Użwam klasy D firmy Rotel do zasilania drugiego zestawu aktywnego.
Pozdrawiam

Ja trochę żałuje, że sprzedałem kiedyś swoje dwa Tripath`y. Jeden to maleństwo firmy Topping, które wprawiało wszystkich, którzy mieli okazję go zobaczyć i posłuchać, w osłupienie, a drugi to był klasyczny wzmak DIY na module sprowadzonym od skośnookich i na trochę lepszym zasilaniu niż Topping. Grało to naprawdę bardzo fajnie i nie męcząco. Dziś u Azjatów jest mnóstwo fajnych konstrukcji i w niezłych cenach, więc może zrobię sobie powtórkę z rozrywki ;)
Nie znam się, to się wypowiem.

Cytat: Bertrand w 23 Listopad 2016, 13:58:25Grało to naprawdę bardzo fajnie i nie męcząco
Wzmacniacze klasy D na pewno nie męczą. Są za granica określane jako bliskie pod względem brzmienia do wzmacniaczy lampowych. Miałem już do czynienia z takimi DIY na modułach Hypex. Na pewno nie męczył.

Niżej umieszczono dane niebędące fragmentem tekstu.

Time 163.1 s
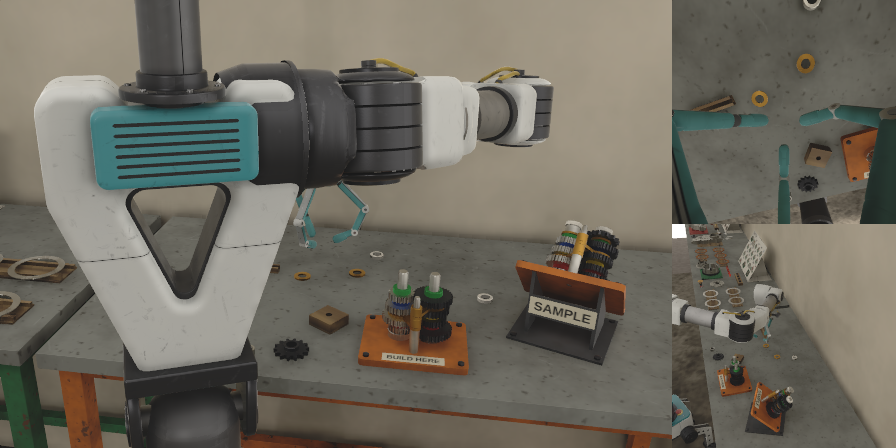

Kabel głośnikowy - Siltech Royal Signature Prince, Cena brutto: 17 528,47 zł. Ile razy widzę coś takiego to jestem zdumiony i mi nie przechodzi, alternatywna rzeczywistość ;)
Nie znam się, to się wypowiem.

A teraz coś na poprawienie humoru, waga ciężka, fenomenu kablarskiego nigdy nie zrozumiem :D

Wireworld Platinum Eclipse 7, Cena brutto: 77 399,00 zł
Nie znam się, to się wypowiem.

No wiesz kolego, zapewne w tej puszeczce zamontowany jest wielki diament, który precyzyjnie swym ostrzem rozdziela sygnał stereo ;D
A swoją drogą chciałbym kiedyś "posłuchać" czegoś takiego w swoim systemie.